I was struck by the following line in Hall's Quantum Theory for Mathematicians (Ch. 23, p. 484):
In the case $N = T^*M$, for example, with the natural “vertical” polarization, geometric quantization does not allow us to quantize the kinetic energy function, at least not by the “standard procedure” of geometric quantization.
This sounds bad, because for a "free particle" system, the kinetic energy is the Hamiltonian, and without that we don't have a quantum system at all. I'd like to know if the procedure at least produces a "good" quantization for the following "simple" systems.

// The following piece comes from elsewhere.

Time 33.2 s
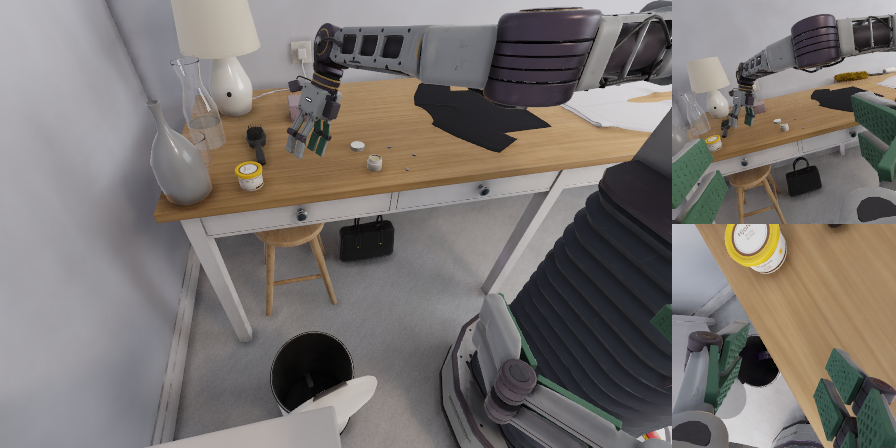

Let $M$ be a smooth manifold of dimension $1$ or $2$ embedded in $\mathbb R^3$. We will think of $M$ as the configuration space for a particle, say a bead on a wire (in the 1D case) or a particle on a curved surface (in the 2D case). $M$ inherits Riemannian structure from its embedding into $\mathbb R^3$, and there is a way to construct a classical Hamiltonian so that the particle moves along geodesics of $M$. Let $\mathscr S_0$ denote the classical system of a "free" particle constrained to move along $M$, meaning there is no potential function on $M$ that affects the particle's motion. Let $\mathscr S_V$ denote the same system but with a sufficiently nice potential function $V$ on $M$.
Does geometric quantization produce a "good" quantum system for either of these classical systems, meaning that for some (hopefully systematic) choice of polarization, the classical observables of position, momentum, and energy can be quantized? If yes, is the quantization "very good" in the sense that $H=p^2/2m+V$?